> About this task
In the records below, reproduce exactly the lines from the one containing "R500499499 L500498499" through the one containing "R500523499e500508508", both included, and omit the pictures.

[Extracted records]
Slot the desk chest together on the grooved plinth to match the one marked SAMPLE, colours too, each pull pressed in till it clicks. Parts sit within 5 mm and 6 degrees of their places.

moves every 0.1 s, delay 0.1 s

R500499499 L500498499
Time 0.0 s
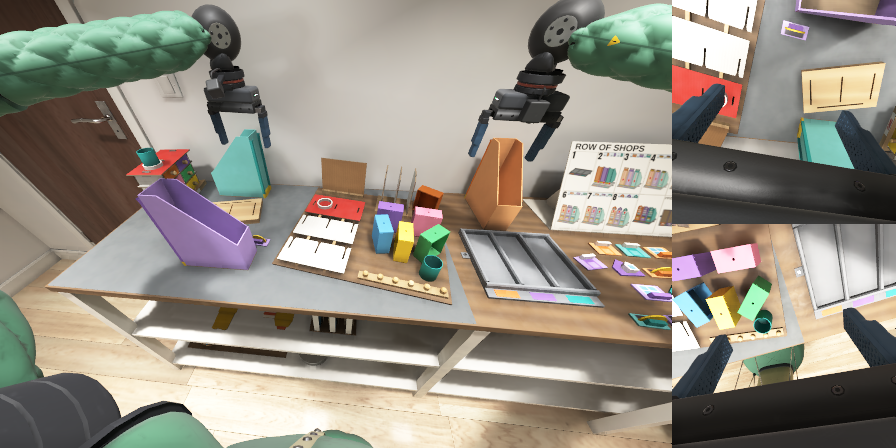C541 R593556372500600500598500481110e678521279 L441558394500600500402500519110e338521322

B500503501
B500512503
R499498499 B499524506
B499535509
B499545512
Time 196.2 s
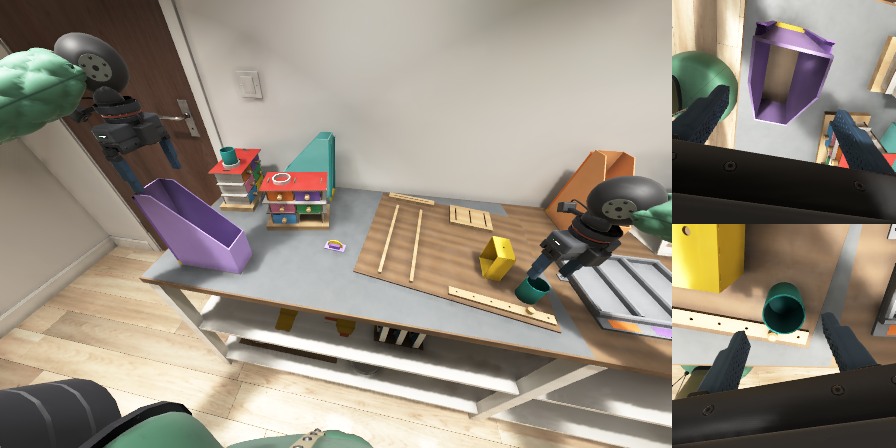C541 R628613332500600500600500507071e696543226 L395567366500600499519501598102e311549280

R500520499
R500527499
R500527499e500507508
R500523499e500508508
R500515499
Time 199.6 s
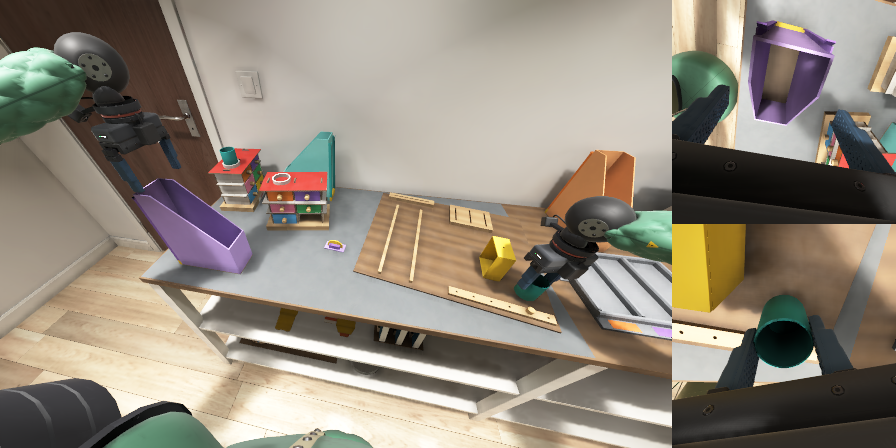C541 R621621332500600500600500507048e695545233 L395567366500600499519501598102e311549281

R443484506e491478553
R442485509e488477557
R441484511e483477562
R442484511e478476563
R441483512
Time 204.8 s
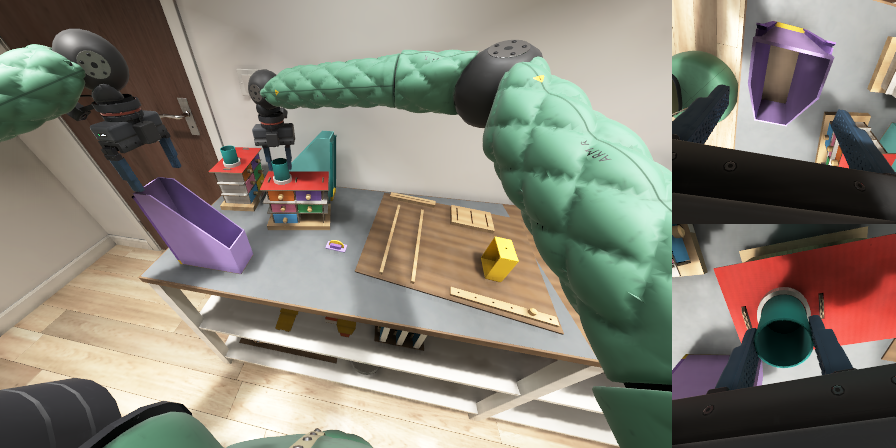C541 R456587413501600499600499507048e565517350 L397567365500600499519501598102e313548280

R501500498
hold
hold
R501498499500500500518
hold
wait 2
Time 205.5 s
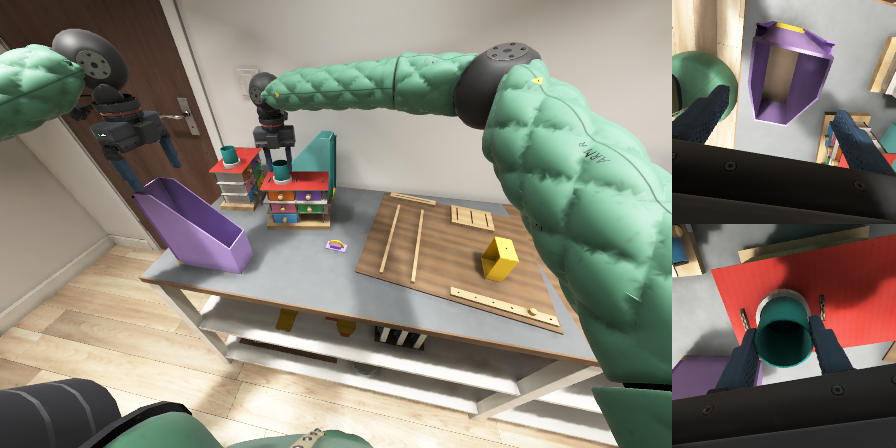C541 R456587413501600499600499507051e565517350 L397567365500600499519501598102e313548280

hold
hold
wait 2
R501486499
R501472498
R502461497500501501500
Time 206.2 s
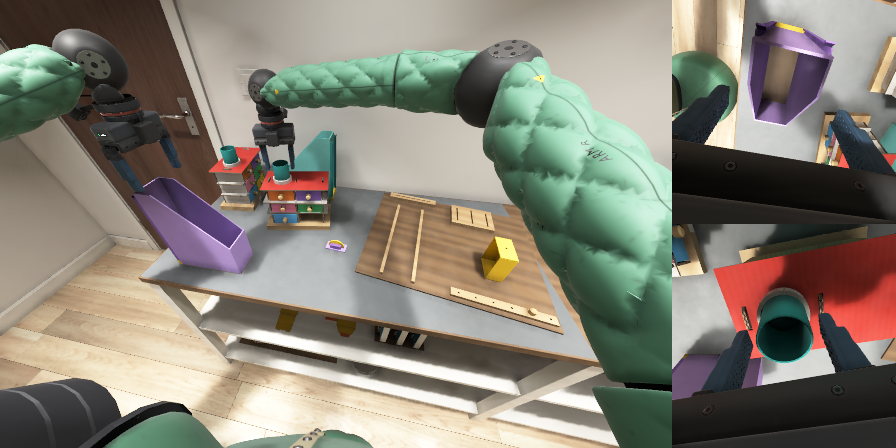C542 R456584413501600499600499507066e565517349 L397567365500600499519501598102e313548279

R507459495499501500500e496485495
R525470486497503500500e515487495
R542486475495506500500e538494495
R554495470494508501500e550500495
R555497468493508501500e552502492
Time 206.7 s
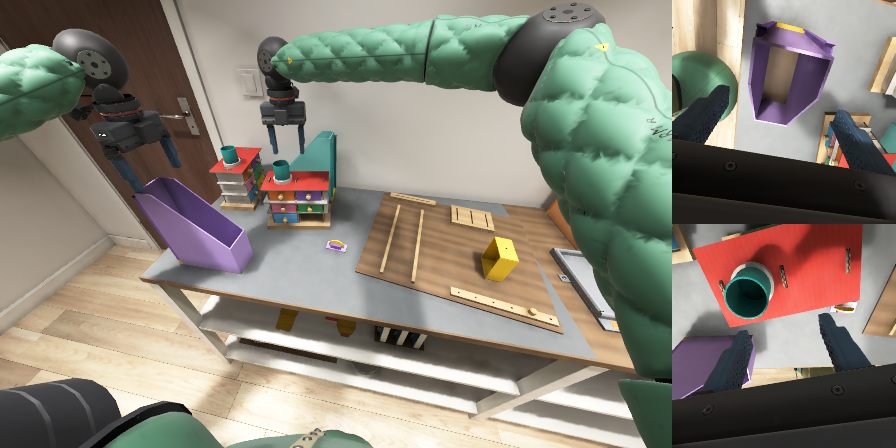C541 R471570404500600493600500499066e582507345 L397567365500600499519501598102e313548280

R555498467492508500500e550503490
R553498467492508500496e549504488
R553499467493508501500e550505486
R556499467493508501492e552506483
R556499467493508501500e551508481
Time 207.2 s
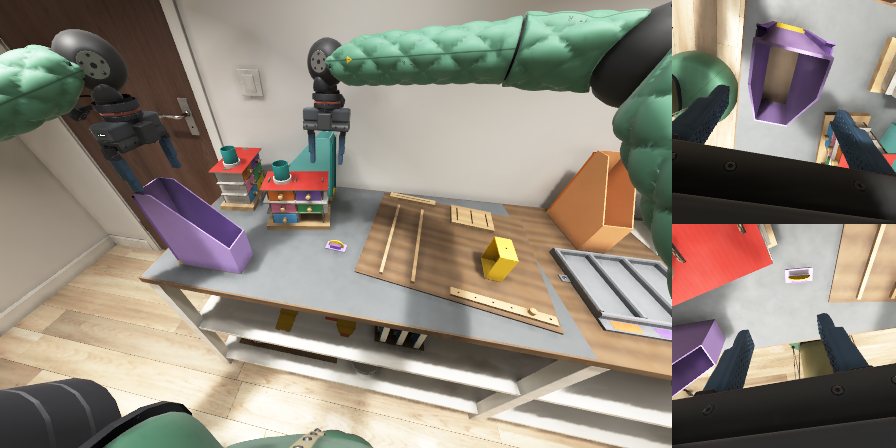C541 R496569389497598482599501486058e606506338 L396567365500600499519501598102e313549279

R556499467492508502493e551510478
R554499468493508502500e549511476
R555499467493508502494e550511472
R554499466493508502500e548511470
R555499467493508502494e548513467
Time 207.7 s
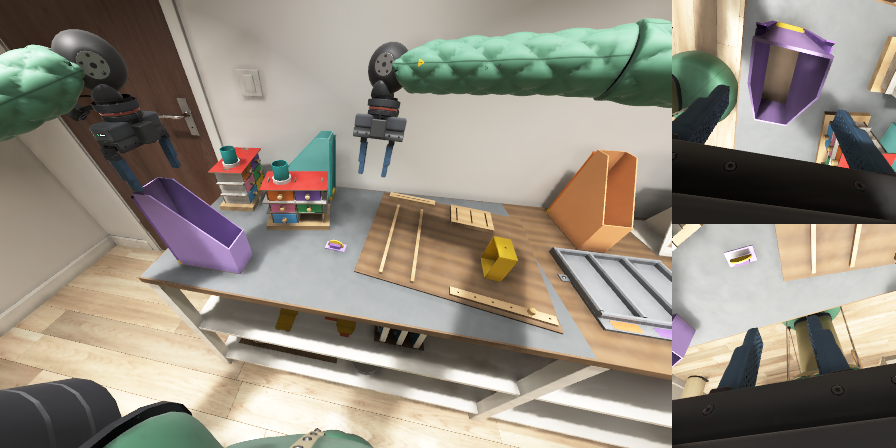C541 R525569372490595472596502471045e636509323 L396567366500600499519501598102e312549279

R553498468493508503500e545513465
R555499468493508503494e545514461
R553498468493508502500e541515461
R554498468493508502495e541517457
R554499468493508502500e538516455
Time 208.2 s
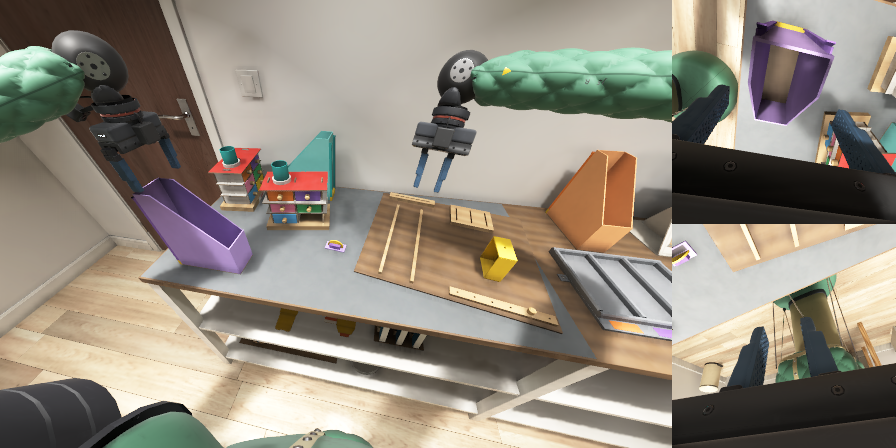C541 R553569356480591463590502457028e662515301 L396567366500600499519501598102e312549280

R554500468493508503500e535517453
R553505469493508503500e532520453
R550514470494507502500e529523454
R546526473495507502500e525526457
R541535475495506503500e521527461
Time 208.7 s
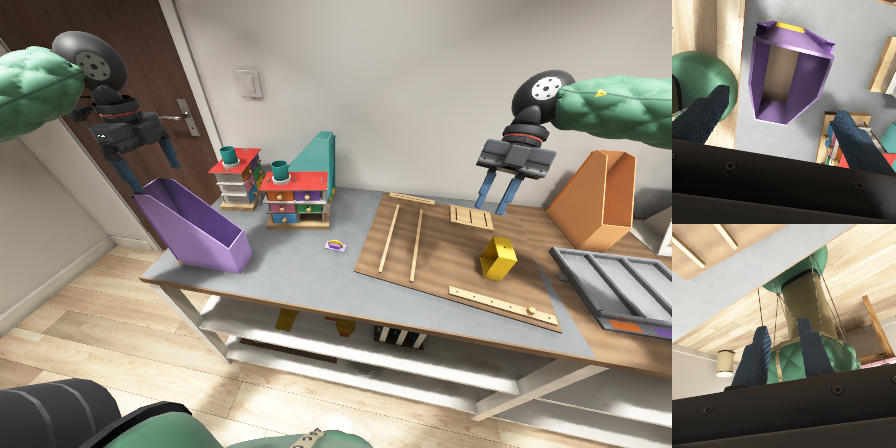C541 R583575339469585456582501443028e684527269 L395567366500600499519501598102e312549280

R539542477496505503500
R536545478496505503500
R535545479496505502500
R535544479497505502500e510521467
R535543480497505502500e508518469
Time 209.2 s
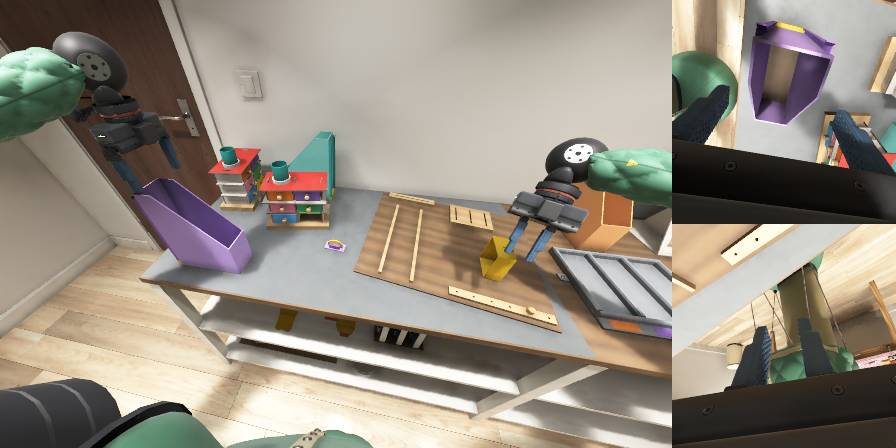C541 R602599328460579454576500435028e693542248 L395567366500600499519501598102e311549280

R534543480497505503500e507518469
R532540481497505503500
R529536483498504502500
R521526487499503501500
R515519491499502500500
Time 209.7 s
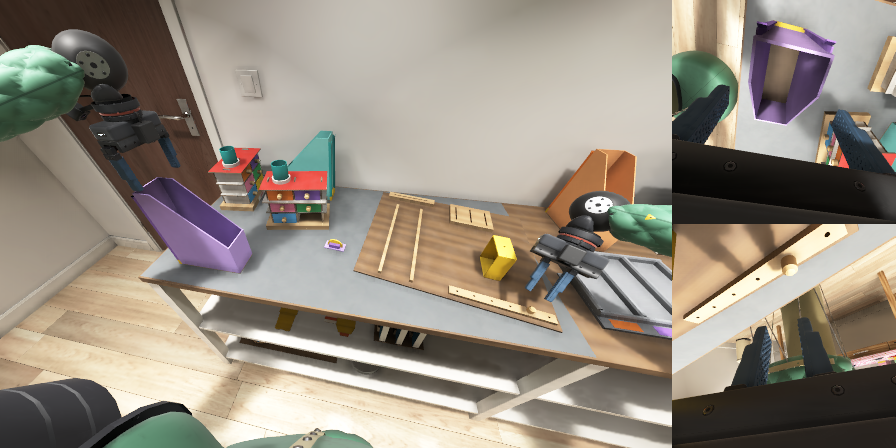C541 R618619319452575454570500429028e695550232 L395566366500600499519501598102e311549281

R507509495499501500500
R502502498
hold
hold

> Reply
R500499499 L500498499
Time 0.0 s
C541 R593556372500600500598500481110e678521279 L441558394500600500402500519110e338521322

B500503501
B500512503
R499498499 B499524506
B499535509
B499545512
Time 196.2 s
C541 R628613332500600500600500507071e696543226 L395567366500600499519501598102e311549280

R500520499
R500527499
R500527499e500507508
R500523499e500508508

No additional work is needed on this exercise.